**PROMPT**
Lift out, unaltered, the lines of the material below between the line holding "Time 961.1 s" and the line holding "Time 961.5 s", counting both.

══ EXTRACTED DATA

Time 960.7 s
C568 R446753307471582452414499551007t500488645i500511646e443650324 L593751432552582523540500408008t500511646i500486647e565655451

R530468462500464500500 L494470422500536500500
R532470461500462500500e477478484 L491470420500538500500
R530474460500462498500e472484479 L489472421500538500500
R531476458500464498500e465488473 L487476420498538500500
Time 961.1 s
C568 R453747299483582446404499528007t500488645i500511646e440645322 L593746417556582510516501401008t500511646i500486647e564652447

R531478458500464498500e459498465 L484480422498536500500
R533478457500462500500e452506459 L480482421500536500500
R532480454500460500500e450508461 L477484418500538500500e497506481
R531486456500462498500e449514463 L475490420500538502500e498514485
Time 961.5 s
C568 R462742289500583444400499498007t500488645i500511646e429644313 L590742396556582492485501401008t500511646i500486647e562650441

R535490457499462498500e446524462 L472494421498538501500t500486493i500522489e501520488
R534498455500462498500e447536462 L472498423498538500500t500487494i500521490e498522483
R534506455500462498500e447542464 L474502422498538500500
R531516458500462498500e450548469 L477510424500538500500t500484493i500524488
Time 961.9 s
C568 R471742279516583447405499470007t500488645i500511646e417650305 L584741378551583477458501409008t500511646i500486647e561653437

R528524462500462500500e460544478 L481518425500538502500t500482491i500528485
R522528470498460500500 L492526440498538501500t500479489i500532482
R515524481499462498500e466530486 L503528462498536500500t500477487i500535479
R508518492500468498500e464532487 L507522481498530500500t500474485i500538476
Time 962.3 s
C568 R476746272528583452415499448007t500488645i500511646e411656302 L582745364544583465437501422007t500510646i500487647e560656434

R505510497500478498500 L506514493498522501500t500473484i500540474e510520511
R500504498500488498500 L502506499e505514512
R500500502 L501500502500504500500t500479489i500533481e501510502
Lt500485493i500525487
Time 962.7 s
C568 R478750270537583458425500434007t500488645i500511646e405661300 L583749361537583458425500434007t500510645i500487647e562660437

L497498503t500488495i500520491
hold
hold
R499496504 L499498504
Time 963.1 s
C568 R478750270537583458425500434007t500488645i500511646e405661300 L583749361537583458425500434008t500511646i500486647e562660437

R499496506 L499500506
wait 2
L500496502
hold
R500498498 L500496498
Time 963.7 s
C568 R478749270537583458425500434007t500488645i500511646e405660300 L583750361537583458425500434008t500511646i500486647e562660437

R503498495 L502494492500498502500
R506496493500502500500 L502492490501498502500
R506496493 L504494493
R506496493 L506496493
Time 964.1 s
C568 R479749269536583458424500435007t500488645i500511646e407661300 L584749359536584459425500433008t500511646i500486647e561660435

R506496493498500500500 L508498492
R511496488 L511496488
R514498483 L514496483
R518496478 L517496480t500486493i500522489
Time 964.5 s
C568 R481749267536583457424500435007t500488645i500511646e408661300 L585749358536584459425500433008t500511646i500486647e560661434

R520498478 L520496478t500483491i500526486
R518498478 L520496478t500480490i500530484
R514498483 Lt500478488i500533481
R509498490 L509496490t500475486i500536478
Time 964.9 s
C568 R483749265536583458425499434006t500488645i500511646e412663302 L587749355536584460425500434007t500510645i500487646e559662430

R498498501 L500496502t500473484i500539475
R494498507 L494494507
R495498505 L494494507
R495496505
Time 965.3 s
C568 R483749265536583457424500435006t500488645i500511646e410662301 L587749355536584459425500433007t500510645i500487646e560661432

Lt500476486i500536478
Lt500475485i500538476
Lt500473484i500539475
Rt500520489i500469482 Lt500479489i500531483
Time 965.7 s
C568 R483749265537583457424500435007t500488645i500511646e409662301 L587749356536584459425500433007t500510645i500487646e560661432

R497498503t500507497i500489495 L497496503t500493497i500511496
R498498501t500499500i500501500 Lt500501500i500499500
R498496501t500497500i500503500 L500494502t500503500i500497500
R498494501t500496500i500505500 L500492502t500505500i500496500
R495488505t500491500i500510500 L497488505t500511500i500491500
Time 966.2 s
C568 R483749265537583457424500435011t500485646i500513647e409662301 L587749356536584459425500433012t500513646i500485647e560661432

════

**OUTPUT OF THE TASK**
Time 961.1 s
C568 R453747299483582446404499528007t500488645i500511646e440645322 L593746417556582510516501401008t500511646i500486647e564652447

R531478458500464498500e459498465 L484480422498536500500
R533478457500462500500e452506459 L480482421500536500500
R532480454500460500500e450508461 L477484418500538500500e497506481
R531486456500462498500e449514463 L475490420500538502500e498514485
Time 961.5 s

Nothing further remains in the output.